C + H 2 O → CO + H 2 

This reaction is endothermic (ΔH° = +131.3 kJ mol -1 ; ΔS° = +133.7 J K -1 mol 
-1 ) which means that the coke cools down during the reaction. To counteract 
this, the steam flow is replaced by air to reheat the coke allowing further 
reaction." (Emphasis added) 
Ron 

----- Original Message -----
From: [email protected] 
To: "Discussion of biomass cooking stoves" <[email protected]> 
Sent: Sunday, November 11, 2012 3:17:24 AM 
Subject: Re: [Stoves] Smoke-free biomass pellet fueled stove 

[Default] On Thu, 8 Nov 2012 23:01:44 +0000,"Crispin Pemberton-Pigott" 
<[email protected]> wrote: 

>Dear Andrew 
> 
>I an becoming convinced that the char disappears for other reasons as well. 
>The heat needed to get rid of the moisture is far less than the charcoal. That 
>leads me to think there is some reaction involving water that breaks the 
>carbon out of the char. 
> 
>Any ideas what that would be? 


Crispin I think Jaakko has nailed that one and I completely agree, 
it's the heat required to dry the particle below the pyrolysis front 
before it reaches pyrolysis temperature, all the while the bulk of the 
heat is rising through the already charred layers as sensible heat of 
the offgas. The more of the char burns at the pyrolysis front because 
the downward movement of the front has slowed and it remains in 
contact with air for longer. When the wood is dry the front moves 
downward from the fresh char and the offgas, being devoid of oxygen, 
shields the hot char from further oxidation. 

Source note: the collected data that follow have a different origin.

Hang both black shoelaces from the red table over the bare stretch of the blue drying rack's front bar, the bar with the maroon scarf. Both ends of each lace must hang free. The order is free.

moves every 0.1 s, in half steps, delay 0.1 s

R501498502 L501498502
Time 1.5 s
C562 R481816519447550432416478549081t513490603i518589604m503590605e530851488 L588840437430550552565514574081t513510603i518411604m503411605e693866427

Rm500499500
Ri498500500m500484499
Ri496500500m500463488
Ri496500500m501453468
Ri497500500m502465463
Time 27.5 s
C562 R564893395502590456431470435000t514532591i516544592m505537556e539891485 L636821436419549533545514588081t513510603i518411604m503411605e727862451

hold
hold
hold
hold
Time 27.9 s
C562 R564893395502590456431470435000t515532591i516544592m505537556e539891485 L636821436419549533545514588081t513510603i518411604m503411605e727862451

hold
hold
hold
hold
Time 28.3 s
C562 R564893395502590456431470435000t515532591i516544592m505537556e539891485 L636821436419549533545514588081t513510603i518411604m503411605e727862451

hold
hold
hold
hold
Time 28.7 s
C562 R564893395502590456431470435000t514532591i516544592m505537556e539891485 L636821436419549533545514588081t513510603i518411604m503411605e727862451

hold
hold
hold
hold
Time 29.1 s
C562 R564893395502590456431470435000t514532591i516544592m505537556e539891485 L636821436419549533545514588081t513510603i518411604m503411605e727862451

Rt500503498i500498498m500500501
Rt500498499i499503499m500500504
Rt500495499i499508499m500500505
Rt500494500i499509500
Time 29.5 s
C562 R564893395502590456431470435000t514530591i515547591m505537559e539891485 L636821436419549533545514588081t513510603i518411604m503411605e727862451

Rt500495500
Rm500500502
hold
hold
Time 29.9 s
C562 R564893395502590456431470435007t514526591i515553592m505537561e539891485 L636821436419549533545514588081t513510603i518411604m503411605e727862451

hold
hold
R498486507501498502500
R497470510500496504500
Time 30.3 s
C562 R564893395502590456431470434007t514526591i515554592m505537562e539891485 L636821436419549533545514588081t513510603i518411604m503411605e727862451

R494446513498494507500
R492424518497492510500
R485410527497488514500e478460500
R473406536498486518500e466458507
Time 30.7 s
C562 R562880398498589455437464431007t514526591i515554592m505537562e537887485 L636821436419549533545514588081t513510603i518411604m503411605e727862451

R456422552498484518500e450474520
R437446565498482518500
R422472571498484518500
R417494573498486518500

Jaakko that's an interesting cite with regard to the autogasification, 
I haven't found the original yet, I'm not sure it is relevant to tlud 
as generally the burn is complete before larger particles are 
pyrolysed, also the watergas reaction needs a higher temperature at 
equilibrium that we normally see in the pyrolysis front ( which is 
about 600C I think). 

I have also in the past pointed out that large logs of dry wood burn 
differently from the same log when green as pyrolysis moves quickly 
through the log evolving offgas which again forms a shield as it burns 
preventing oxygen reaching the outer parts of the log, once the offgas 
slows down the char then burns. With the green log because the heat 
required to dry successive layers of the log is large and offgas 
evolution is slow air does reach fresh char on the surface, so the log 
gradually disappears. Also as the water vapour and CO2 given off 
dilute the offgas often this does not burn and the log smoulders away 
with little or no flame but lots of acrid smoke. 

Sorry to be a bit slow on the response but I'm glad Jaakko chipped in.